Heavy metal pollution in water is one of the most significant public health risks around the world. Pollutants including lead, mercury, and nickel can enter water supplies through a number of methods including improper disposal of waste, industrial manufacturing, and mining. When solubilized, they have the ability to cause environmental and health problems. These heavy metals are acutely toxic at high concentrations and carcinogenic with long-term exposure even at low concentrations. Methods exist to remove heavy metals from water supplies, but these methods create other hazardous wastes and are more effective in waters with high concentrations of metals. Due to the high affinity of binding proteins, a biological based filtration system can be more effective at treating water contaminated with lower concentrations of heavy metals without generating large volumes of toxic waste.

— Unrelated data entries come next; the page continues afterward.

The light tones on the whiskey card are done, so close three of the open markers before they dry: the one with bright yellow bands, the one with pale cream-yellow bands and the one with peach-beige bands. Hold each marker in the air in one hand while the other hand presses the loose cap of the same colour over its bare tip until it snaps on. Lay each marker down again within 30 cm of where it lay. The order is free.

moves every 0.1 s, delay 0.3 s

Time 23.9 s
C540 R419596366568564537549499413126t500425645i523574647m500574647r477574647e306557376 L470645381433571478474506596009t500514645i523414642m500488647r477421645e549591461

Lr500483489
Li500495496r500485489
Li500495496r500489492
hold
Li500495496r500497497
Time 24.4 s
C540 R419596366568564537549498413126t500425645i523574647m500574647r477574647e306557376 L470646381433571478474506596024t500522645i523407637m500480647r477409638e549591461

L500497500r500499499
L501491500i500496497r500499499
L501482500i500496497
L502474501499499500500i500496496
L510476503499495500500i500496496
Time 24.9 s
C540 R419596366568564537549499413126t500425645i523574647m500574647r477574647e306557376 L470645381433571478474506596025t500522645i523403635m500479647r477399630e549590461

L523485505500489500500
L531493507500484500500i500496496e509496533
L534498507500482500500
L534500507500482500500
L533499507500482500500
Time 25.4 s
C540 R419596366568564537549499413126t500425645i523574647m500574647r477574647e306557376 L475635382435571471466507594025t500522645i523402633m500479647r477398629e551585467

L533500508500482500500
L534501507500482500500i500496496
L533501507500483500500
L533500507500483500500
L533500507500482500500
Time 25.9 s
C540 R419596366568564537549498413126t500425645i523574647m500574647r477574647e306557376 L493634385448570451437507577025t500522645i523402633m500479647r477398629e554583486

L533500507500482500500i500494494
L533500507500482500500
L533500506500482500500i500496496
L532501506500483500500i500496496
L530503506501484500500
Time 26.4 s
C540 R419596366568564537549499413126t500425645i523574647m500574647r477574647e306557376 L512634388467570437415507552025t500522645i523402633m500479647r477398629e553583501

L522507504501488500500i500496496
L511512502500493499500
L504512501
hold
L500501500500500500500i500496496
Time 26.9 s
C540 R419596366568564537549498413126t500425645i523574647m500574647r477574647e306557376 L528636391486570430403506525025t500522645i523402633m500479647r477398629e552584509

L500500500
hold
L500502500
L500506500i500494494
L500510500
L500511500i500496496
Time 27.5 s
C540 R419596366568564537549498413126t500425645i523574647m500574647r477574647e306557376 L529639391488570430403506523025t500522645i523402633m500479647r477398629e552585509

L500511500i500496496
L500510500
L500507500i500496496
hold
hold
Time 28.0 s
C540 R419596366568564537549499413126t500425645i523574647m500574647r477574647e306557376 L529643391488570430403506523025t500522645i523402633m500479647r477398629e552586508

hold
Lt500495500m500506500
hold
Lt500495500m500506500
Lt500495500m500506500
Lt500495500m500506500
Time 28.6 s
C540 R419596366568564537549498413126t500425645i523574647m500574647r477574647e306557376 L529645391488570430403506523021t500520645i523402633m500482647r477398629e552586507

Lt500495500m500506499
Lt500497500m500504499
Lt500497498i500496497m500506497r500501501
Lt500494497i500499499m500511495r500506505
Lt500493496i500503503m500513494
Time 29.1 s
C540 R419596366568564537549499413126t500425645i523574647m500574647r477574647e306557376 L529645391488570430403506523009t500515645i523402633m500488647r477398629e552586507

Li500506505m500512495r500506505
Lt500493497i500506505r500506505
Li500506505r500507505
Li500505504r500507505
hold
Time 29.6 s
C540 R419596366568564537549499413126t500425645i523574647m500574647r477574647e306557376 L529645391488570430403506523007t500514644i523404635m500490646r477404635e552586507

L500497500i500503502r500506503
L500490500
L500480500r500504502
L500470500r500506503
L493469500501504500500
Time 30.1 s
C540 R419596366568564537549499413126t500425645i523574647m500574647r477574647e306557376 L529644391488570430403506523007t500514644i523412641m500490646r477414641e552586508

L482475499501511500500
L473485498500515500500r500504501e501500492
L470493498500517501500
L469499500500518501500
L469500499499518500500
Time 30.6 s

Our team plans to combat heavy metal pollution problems by improving existing biological filtration methods and developing a novel system for lead remediation. To this end, we are engineering bacterial strains that will simultaneously express heavy metal transport proteins and metallothioneins, a class of low-molecular weight, cysteine-rich proteins with high binding affinities for various heavy metals. The heavy metal transport proteins are specific to certain metals and will cause rapid intake of these ions. The metallothioneins will then bind to these ions intracellularly and permanently sequester them. After filtration, the respective heavy metals can be isolated by recollecting the cells from the filter.

In addition to developing these strains, our drylab team has designed a heavy metal filtration system built to last several weeks with minimum maintenance. Its central component is a hollow fiber reactor, which holds heavy metal sequestering cells and prevents the cells from entering the environment. We plan to target industrial waste water sources and broaden our applications to different environments.

Previously, research groups have developed such filtration systems for some of the most harmful heavy metals. One of our faculty advisors at Cornell, Dr. David Wilson, has developed such systems for mercury and nickel. We propose to improve the efficiency and lifespan of these filtration systems. Additionally, we are developing a novel sequestration system for lead by utilizing a putative lead transport protein from Nicotiana tabacum. To this end, we have successfully synthesized four BioBricks: (1) a nickel BioBrick consisting of the Anderson promoter, the nixA gene, and a terminator, (2) a mercury BioBrick consisting of the Anderson promoter, the merT gene, the merP gene, and a terminator, (3) a metallothionein BioBrick consisting of a T7 promoter, the GST gene, the CRS5 gene, and a terminator, and (4) a metallothionein BioBrick consisting of the GST gene, the CRS5 gene, and a terminator. We began a series of growth assays and metal sequestration experiments to determine the effectiveness of these constructs.